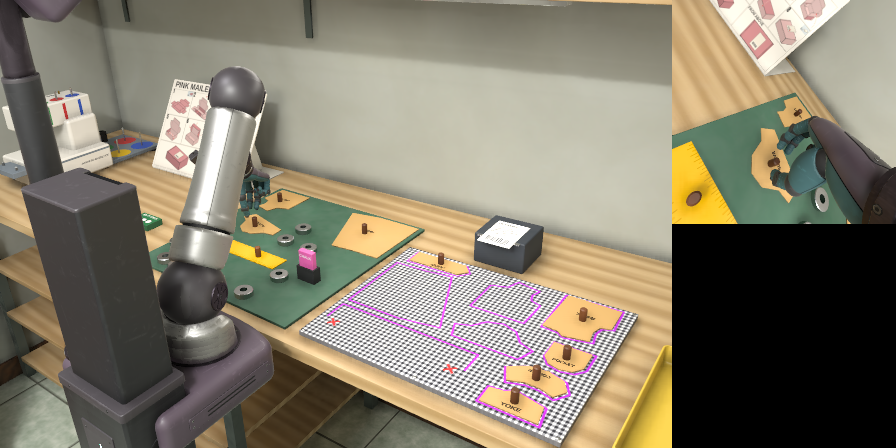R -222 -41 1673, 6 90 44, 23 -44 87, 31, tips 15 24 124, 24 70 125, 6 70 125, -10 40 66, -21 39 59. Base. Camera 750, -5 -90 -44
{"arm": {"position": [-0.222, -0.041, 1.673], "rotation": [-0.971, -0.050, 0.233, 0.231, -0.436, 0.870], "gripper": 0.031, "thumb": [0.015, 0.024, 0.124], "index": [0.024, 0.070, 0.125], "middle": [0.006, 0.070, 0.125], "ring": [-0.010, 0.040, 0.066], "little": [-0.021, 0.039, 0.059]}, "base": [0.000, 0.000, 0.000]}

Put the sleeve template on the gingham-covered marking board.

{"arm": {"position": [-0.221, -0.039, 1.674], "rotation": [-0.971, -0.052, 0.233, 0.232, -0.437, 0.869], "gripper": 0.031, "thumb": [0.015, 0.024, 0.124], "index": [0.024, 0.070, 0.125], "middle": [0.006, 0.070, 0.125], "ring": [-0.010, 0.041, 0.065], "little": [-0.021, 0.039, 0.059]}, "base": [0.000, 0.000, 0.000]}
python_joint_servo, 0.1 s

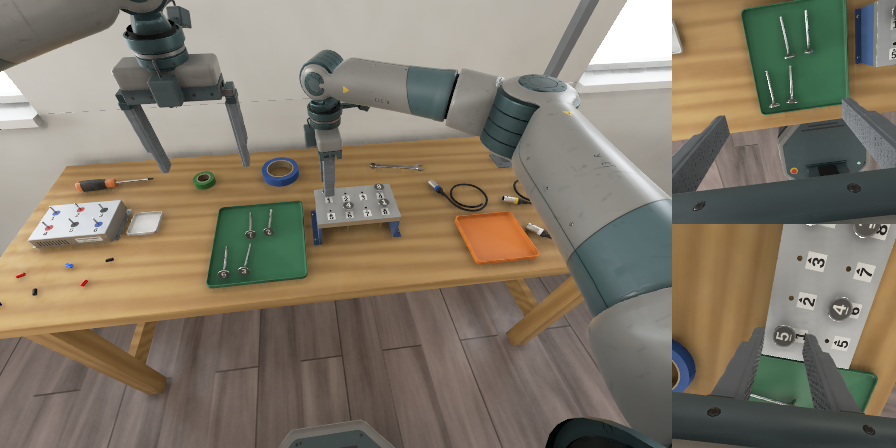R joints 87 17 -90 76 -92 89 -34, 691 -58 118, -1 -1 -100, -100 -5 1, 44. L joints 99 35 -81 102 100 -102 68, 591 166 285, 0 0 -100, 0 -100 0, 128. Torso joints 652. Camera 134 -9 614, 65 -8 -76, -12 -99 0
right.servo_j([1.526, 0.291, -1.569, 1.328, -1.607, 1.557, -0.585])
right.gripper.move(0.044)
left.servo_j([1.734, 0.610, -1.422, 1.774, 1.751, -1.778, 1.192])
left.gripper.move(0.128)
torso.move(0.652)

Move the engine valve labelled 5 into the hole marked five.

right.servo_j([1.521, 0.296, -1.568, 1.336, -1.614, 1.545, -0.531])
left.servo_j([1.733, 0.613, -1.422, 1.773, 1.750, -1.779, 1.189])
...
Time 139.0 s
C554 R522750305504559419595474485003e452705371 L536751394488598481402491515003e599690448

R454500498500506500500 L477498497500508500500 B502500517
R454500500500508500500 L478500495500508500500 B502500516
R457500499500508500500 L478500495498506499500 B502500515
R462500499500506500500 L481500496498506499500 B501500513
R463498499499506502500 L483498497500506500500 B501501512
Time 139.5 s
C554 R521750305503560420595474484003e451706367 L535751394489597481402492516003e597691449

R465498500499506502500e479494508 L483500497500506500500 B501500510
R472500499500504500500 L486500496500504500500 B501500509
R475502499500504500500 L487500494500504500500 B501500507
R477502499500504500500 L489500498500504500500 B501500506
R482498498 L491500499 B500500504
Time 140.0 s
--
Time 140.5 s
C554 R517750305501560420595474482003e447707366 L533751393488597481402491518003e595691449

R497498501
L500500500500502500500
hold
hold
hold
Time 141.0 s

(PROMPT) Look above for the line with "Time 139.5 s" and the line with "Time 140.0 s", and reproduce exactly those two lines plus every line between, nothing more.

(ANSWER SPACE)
Time 139.5 s
C554 R521750305503560420595474484003e451706367 L535751394489597481402492516003e597691449

R465498500499506502500e479494508 L483500497500506500500 B501500510
R472500499500504500500 L486500496500504500500 B501500509
R475502499500504500500 L487500494500504500500 B501500507
R477502499500504500500 L489500498500504500500 B501500506
R482498498 L491500499 B500500504
Time 140.0 s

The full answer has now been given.